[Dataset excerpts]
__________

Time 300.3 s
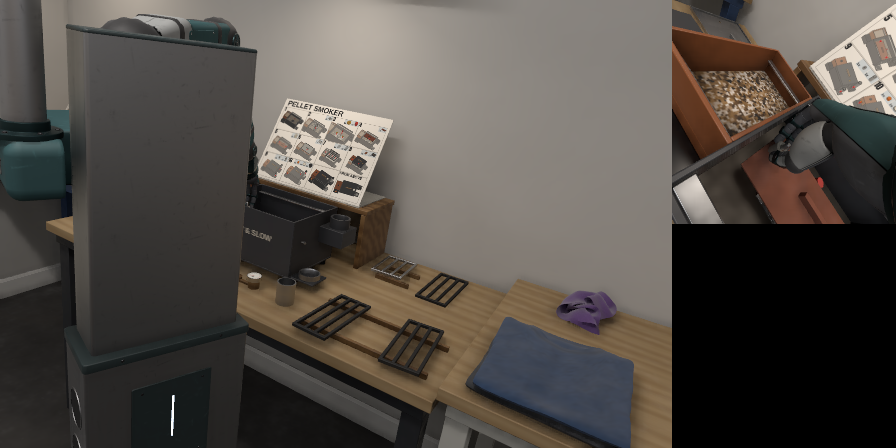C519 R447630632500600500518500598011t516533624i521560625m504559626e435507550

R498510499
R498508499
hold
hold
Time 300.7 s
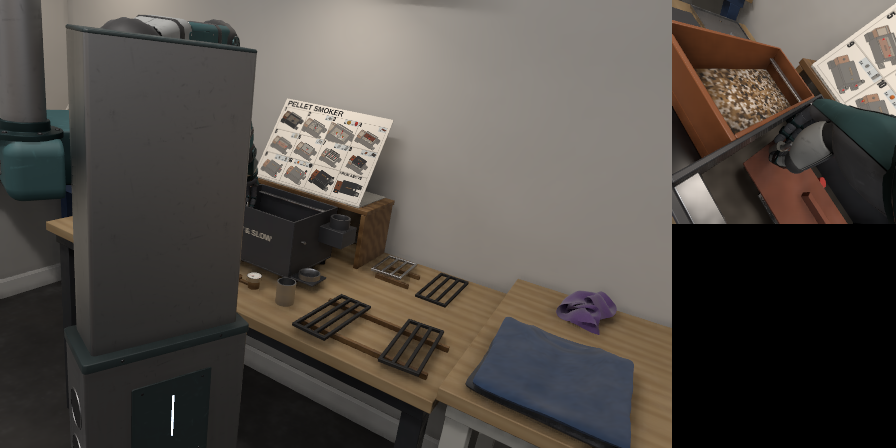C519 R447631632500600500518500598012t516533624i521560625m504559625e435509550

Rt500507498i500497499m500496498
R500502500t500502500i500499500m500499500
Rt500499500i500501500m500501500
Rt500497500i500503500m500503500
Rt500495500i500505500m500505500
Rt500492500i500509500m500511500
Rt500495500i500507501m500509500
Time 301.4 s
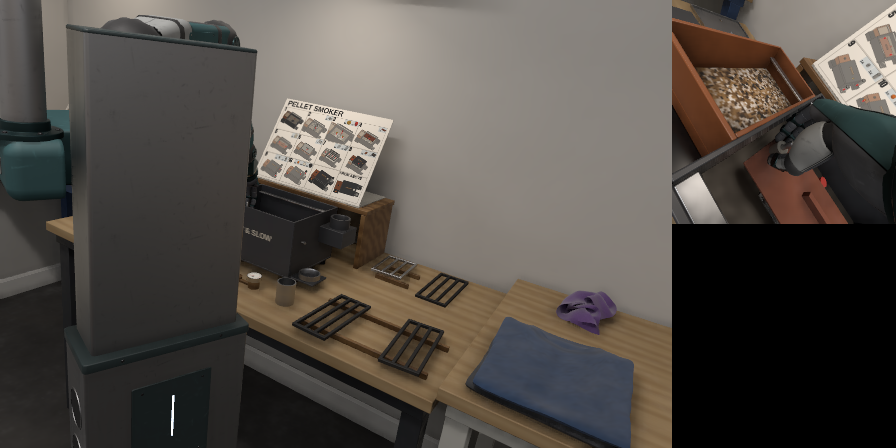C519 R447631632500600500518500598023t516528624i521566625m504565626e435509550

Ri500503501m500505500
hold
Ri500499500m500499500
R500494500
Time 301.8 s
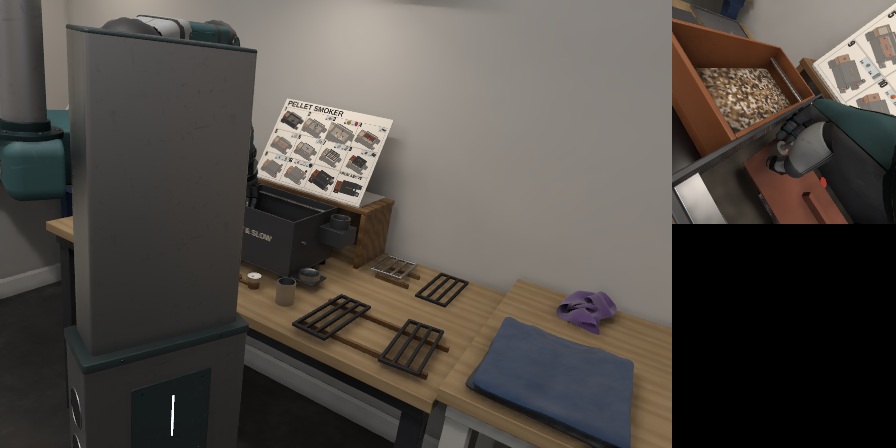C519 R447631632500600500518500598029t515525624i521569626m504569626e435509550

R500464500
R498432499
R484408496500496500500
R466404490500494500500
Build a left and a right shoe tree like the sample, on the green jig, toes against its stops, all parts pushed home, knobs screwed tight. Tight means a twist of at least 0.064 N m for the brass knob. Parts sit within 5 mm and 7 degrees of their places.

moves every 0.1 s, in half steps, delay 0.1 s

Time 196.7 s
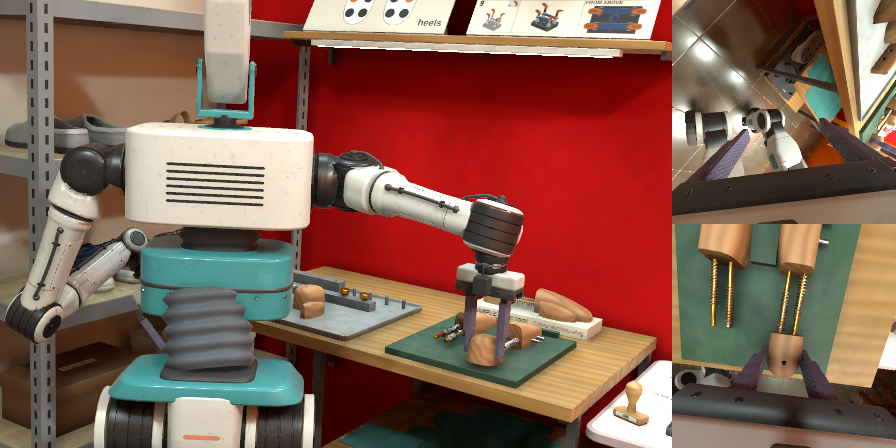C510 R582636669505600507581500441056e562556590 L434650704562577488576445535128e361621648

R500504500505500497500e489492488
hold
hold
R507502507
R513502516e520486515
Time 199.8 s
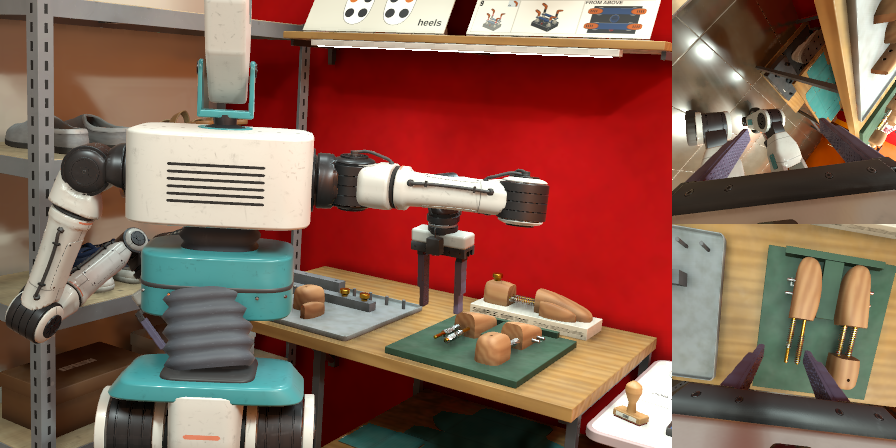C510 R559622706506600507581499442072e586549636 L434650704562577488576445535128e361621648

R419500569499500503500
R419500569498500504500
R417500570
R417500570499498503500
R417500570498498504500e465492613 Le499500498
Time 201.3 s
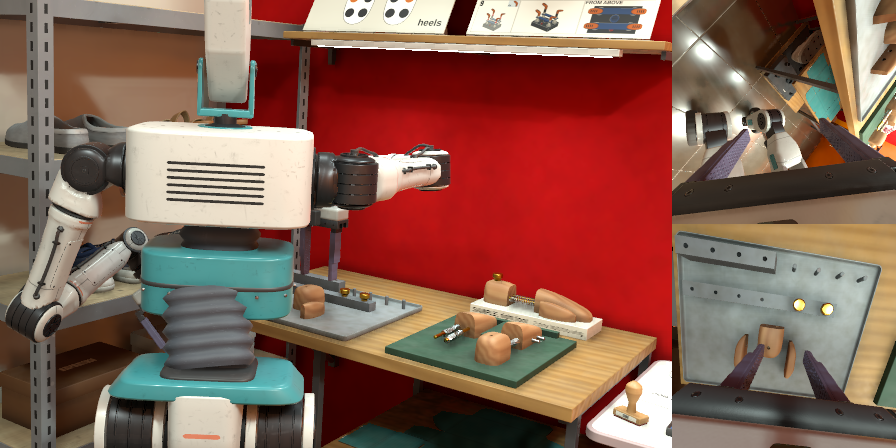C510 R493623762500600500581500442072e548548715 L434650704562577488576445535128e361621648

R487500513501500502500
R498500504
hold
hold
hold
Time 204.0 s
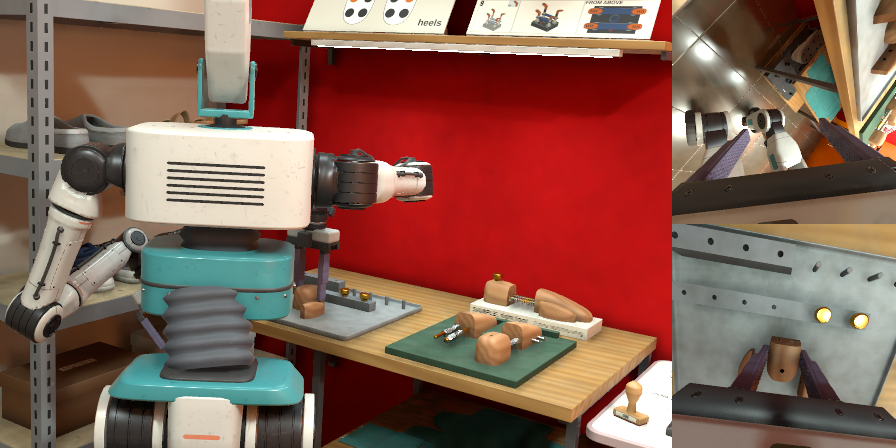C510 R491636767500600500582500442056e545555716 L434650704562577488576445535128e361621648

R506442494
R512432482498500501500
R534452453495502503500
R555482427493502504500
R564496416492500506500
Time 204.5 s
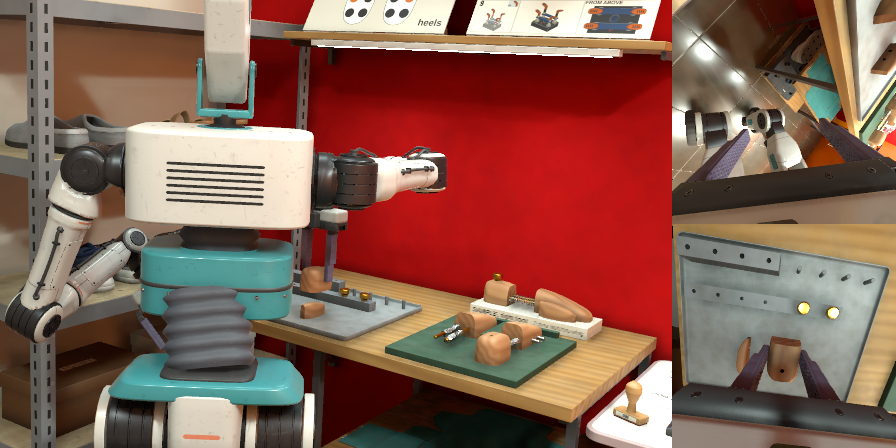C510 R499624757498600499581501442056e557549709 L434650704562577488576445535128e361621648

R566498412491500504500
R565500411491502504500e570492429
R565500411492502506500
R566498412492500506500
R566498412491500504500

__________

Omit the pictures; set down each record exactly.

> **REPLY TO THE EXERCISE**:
Time 300.3 s
C519 R447630632500600500518500598011t516533624i521560625m504559626e435507550

R498510499
R498508499
hold
hold
Time 300.7 s
C519 R447631632500600500518500598012t516533624i521560625m504559625e435509550

Rt500507498i500497499m500496498
R500502500t500502500i500499500m500499500
Rt500499500i500501500m500501500
Rt500497500i500503500m500503500
Rt500495500i500505500m500505500
Rt500492500i500509500m500511500
Rt500495500i500507501m500509500
Time 301.4 s
C519 R447631632500600500518500598023t516528624i521566625m504565626e435509550

Ri500503501m500505500
hold
Ri500499500m500499500
R500494500
Time 301.8 s
C519 R447631632500600500518500598029t515525624i521569626m504569626e435509550

R500464500
R498432499
R484408496500496500500
R466404490500494500500
Build a left and a right shoe tree like the sample, on the green jig, toes against its stops, all parts pushed home, knobs screwed tight. Tight means a twist of at least 0.064 N m for the brass knob. Parts sit within 5 mm and 7 degrees of their places.

moves every 0.1 s, in half steps, delay 0.1 s

Time 196.7 s
C510 R582636669505600507581500441056e562556590 L434650704562577488576445535128e361621648

R500504500505500497500e489492488
hold
hold
R507502507
R513502516e520486515
Time 199.8 s
C510 R559622706506600507581499442072e586549636 L434650704562577488576445535128e361621648

R419500569499500503500
R419500569498500504500
R417500570
R417500570499498503500
R417500570498498504500e465492613 Le499500498
Time 201.3 s
C510 R493623762500600500581500442072e548548715 L434650704562577488576445535128e361621648

R487500513501500502500
R498500504
hold
hold
hold
Time 204.0 s
C510 R491636767500600500582500442056e545555716 L434650704562577488576445535128e361621648

R506442494
R512432482498500501500
R534452453495502503500
R555482427493502504500
R564496416492500506500
Time 204.5 s
C510 R499624757498600499581501442056e557549709 L434650704562577488576445535128e361621648

R566498412491500504500
R565500411491502504500e570492429
R565500411492502506500
R566498412492500506500
R566498412491500504500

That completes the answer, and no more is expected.